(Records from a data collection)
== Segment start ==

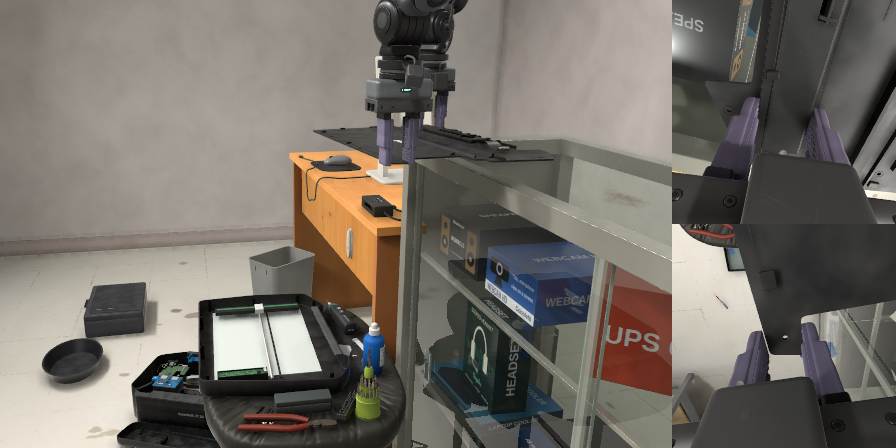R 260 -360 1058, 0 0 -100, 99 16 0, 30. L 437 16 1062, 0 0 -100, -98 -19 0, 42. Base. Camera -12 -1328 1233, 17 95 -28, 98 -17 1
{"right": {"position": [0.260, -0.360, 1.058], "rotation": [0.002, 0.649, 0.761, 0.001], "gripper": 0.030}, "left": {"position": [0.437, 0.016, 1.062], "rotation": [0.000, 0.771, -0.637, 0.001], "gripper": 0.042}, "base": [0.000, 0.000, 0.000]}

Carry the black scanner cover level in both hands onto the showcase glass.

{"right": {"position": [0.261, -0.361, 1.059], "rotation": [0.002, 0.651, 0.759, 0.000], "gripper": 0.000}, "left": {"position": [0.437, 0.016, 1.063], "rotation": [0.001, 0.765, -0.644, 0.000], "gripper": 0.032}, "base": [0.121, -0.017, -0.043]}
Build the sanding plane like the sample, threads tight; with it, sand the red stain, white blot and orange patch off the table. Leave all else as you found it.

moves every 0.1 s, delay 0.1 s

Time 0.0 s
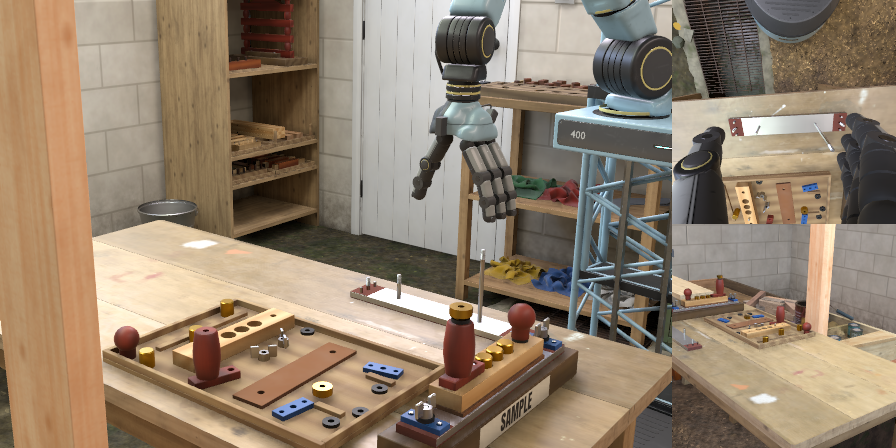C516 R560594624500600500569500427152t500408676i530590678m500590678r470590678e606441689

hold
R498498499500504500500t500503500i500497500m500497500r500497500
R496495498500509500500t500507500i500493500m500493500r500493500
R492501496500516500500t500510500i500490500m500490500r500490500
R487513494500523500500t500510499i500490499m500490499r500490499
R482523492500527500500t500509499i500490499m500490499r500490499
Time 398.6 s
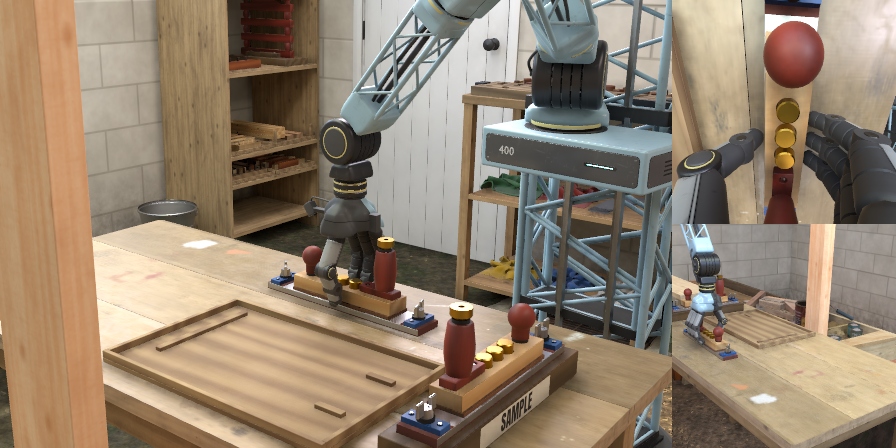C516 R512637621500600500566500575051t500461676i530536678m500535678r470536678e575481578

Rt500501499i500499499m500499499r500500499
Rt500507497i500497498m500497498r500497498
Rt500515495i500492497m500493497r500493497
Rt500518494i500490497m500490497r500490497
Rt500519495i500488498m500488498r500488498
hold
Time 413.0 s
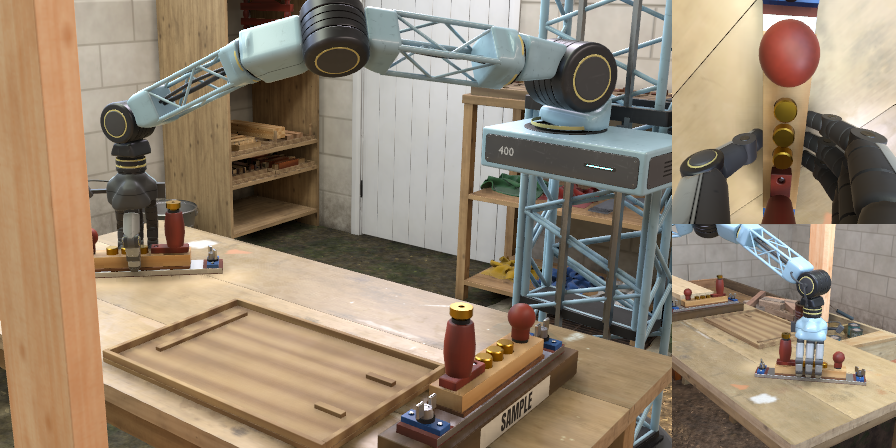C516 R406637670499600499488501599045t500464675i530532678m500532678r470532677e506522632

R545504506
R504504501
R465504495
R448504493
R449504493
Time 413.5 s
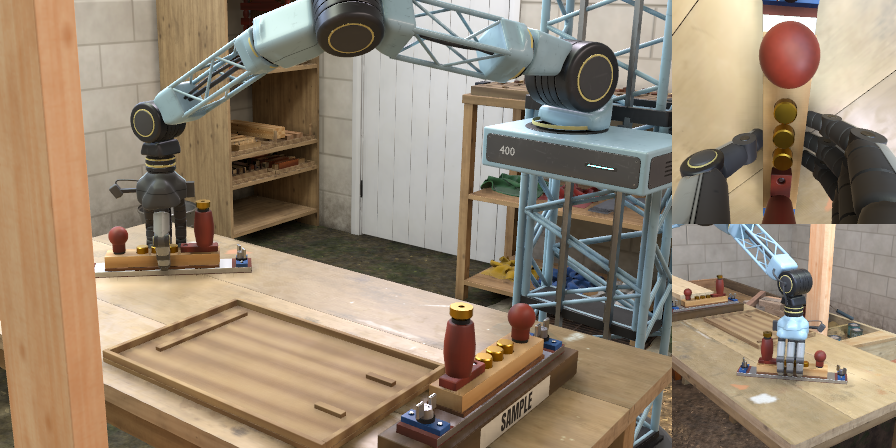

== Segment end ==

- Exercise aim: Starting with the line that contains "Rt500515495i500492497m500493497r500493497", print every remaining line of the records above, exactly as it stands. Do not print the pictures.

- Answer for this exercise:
Rt500515495i500492497m500493497r500493497
Rt500518494i500490497m500490497r500490497
Rt500519495i500488498m500488498r500488498
hold
Time 413.0 s
C516 R406637670499600499488501599045t500464675i530532678m500532678r470532677e506522632

R545504506
R504504501
R465504495
R448504493
R449504493
Time 413.5 s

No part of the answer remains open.